Wayland, por cierto, no dio guerra
Una nota corta para los que vengan a esto desde un dolor parecido al mío: Wayland funcionó sin sustos. Una vez le dejé claro a Claude que era el entorno prioritario, la implementación con GTK + libayatana-appindicator salió bien a la primera. Nada de hacks raros, nada de fallback a X11 disfrazado. El icono de bandeja aparece, el menú responde, los eventos del portapapeles llegan vía arboard. Punto.
Quizá esto ya no sorprenda a nadie en 2026, pero teniendo en cuenta que esta historia empezó porque Deskflow no soporta Wayland, me parece digno de mención.
¿Qué me llevo de todo esto?
Tres cosas que no esperaba antes de empezar:
- Que el cuello de botella iba a ser la calidad del feedback que recibe la IA, no su capacidad de escribir código. Mientras los bugs se diagnosticaban por inspección manual, íbamos a velocidad cero. En cuanto hubo tests que daban una señal binaria — «funciona / no funciona» — la velocidad se multiplicó.
- Que mi trabajo real fue de dirección, no de programación. Las decisiones que más impactaron — simplificar el auth, asumir Wayland prioritario, definir el modelo de amenaza, exigir tests UI a pesar de las protestas — son decisiones de producto y arquitectura, no de código. Esa es la zona donde sigo aportando valor.

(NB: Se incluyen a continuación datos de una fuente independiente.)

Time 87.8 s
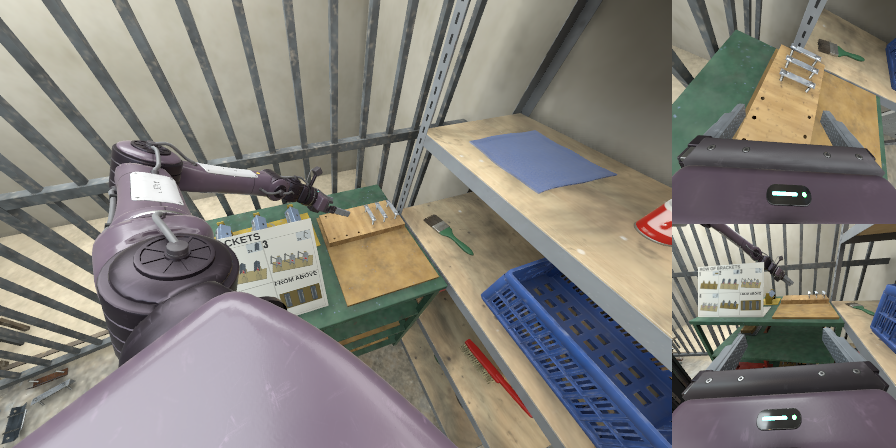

- Que el «no sé Rust» dejó de ser un obstáculo en cuestión de horas. No porque haya aprendido Rust — sigo sin saber Rust en el sentido tradicional — sino porque puedo dirigir un proyecto en Rust leyendo el diff, entendiendo la estructura general, y dejando que el detalle idiomático lo cuide otro.
Esto último me genera sentimientos encontrados, que no voy a esconder. Por un lado es liberador: las herramientas que necesito ya no están limitadas por los lenguajes que domino. Por otro lado, hay algo que perder ahí, y todavía no sé qué nombre ponerle.
El resultado
El proyecto se llama clipboardwire y vive en github.com/davefx/clipboardwire. Hay paquetes .deb, .rpm y .msi en cada release. macOS llegará. La página del proyecto en este sitio está aquí.
Lo uso todos los días entre mi Linux y mi Windows. El servidor consume unos pocos megas de RAM, no medio gigabyte. Y el Ctrl+C en una máquina ya llega a la otra sin tener que pasar por Google Chat.
Si te encuentras en una situación parecida — o si simplemente te tienta el experimento de construir algo en un lenguaje que no conoces — quizá te sirva.